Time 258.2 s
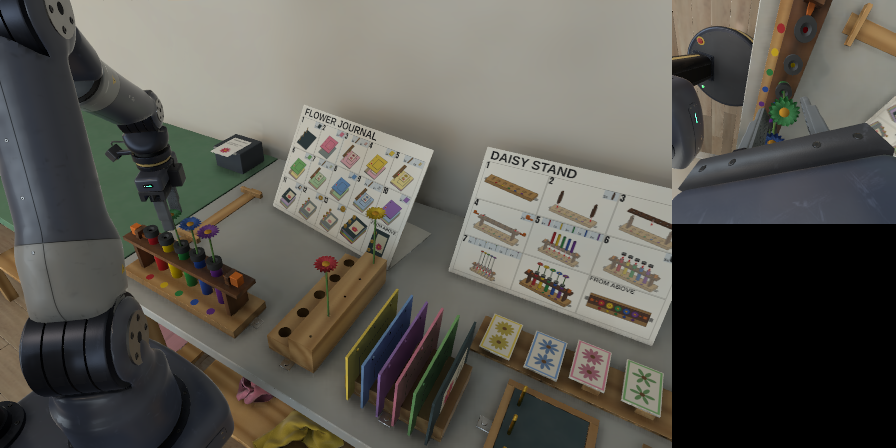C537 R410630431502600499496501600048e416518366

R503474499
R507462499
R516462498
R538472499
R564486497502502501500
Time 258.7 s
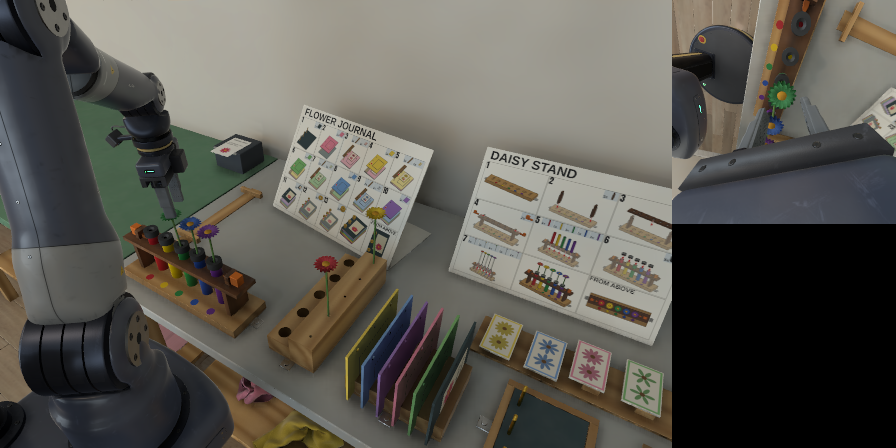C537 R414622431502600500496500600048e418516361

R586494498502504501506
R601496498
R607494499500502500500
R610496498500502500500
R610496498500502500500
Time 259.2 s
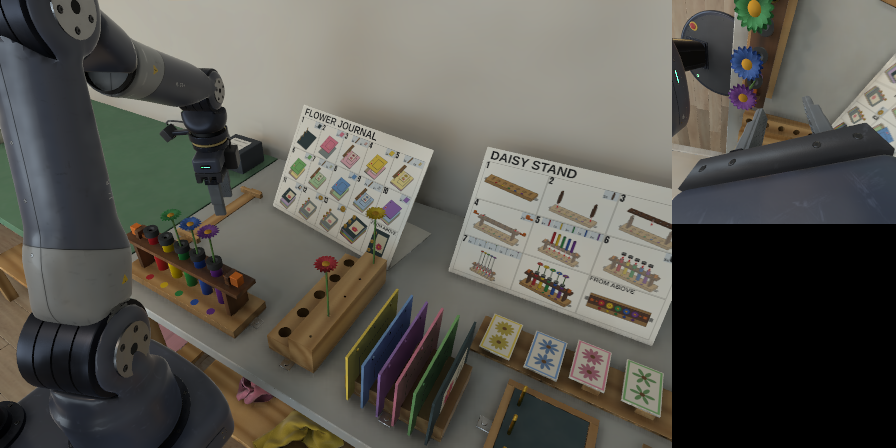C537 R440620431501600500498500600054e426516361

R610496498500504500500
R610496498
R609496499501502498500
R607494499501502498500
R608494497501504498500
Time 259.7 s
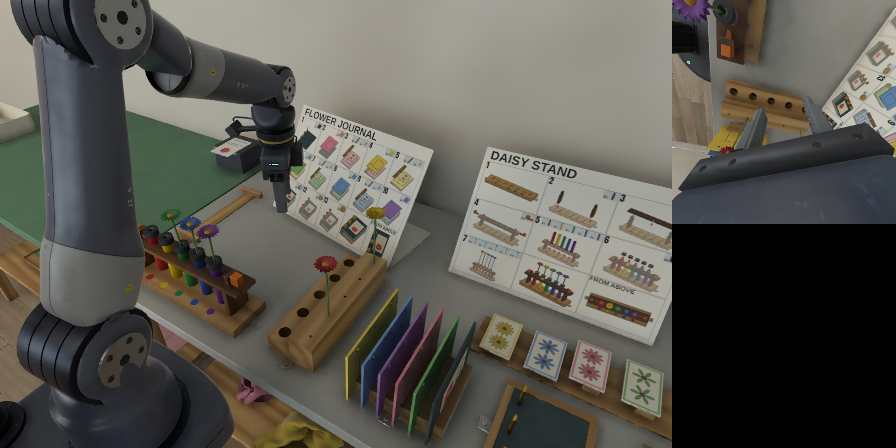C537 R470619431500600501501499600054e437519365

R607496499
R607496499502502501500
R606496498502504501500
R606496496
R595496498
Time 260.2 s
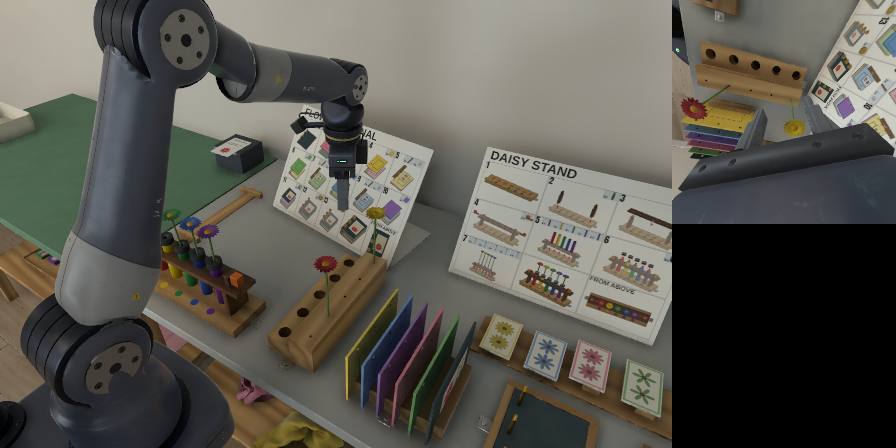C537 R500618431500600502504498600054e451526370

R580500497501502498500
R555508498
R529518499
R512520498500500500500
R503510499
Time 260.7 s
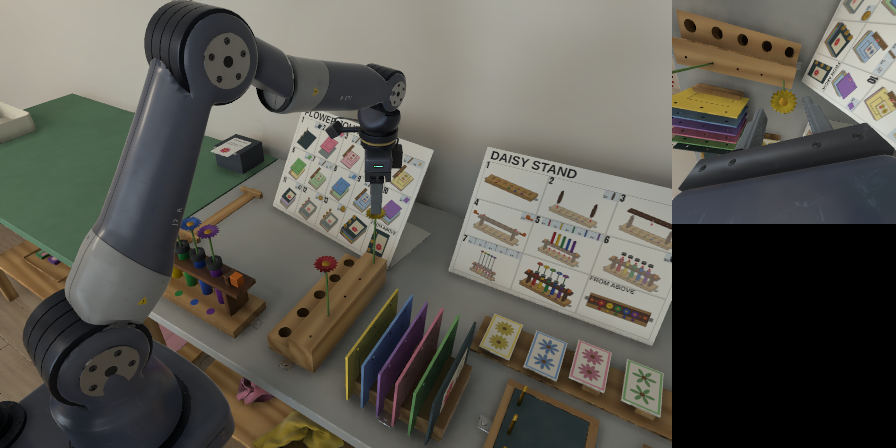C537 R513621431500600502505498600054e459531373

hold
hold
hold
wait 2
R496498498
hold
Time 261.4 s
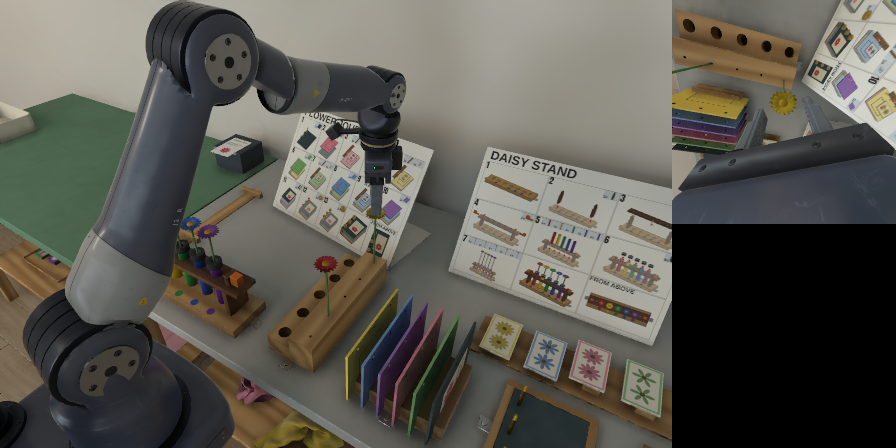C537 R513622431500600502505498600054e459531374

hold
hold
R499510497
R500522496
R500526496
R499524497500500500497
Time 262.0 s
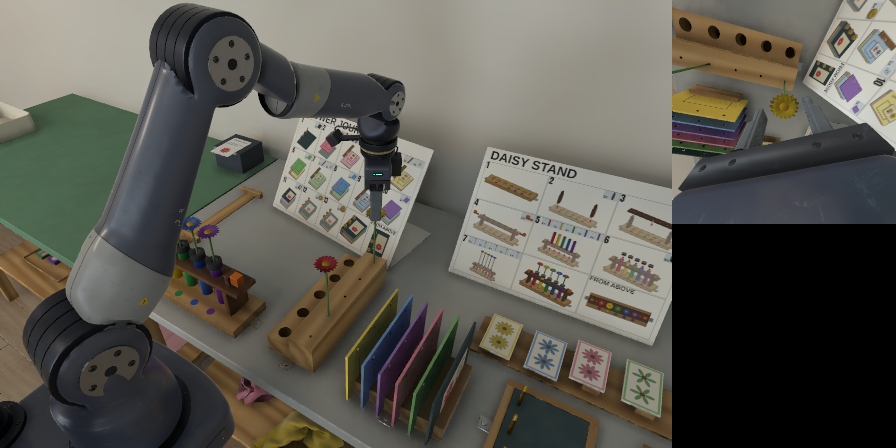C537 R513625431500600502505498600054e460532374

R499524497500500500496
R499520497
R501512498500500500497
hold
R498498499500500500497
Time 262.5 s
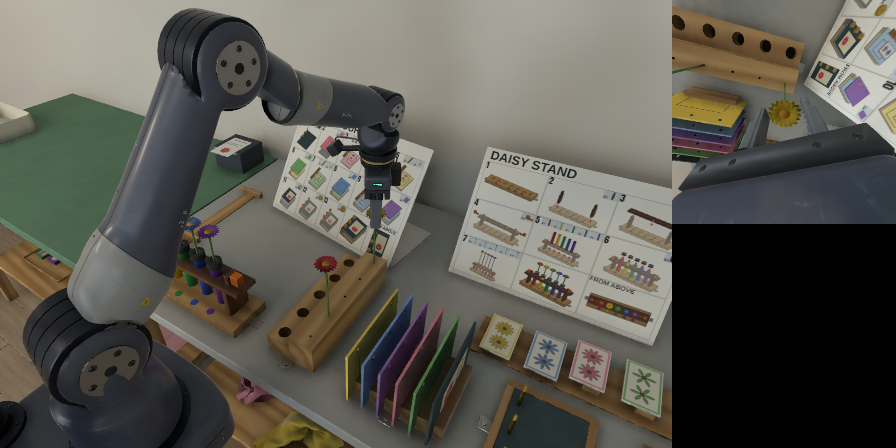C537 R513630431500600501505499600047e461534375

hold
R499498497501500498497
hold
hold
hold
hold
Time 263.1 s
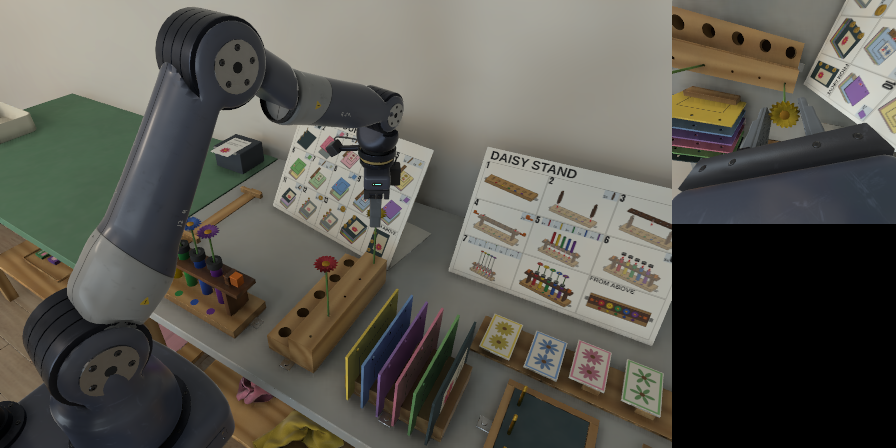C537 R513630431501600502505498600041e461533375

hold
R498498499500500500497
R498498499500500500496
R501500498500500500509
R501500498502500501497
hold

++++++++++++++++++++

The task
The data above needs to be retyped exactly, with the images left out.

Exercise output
Time 258.2 s
C537 R410630431502600499496501600048e416518366

R503474499
R507462499
R516462498
R538472499
R564486497502502501500
Time 258.7 s
C537 R414622431502600500496500600048e418516361

R586494498502504501506
R601496498
R607494499500502500500
R610496498500502500500
R610496498500502500500
Time 259.2 s
C537 R440620431501600500498500600054e426516361

R610496498500504500500
R610496498
R609496499501502498500
R607494499501502498500
R608494497501504498500
Time 259.7 s
C537 R470619431500600501501499600054e437519365

R607496499
R607496499502502501500
R606496498502504501500
R606496496
R595496498
Time 260.2 s
C537 R500618431500600502504498600054e451526370

R580500497501502498500
R555508498
R529518499
R512520498500500500500
R503510499
Time 260.7 s
C537 R513621431500600502505498600054e459531373

hold
hold
hold
wait 2
R496498498
hold
Time 261.4 s
C537 R513622431500600502505498600054e459531374

hold
hold
R499510497
R500522496
R500526496
R499524497500500500497
Time 262.0 s
C537 R513625431500600502505498600054e460532374

R499524497500500500496
R499520497
R501512498500500500497
hold
R498498499500500500497
Time 262.5 s
C537 R513630431500600501505499600047e461534375

hold
R499498497501500498497
hold
hold
hold
hold
Time 263.1 s
C537 R513630431501600502505498600041e461533375

hold
R498498499500500500497
R498498499500500500496
R501500498500500500509
R501500498502500501497
hold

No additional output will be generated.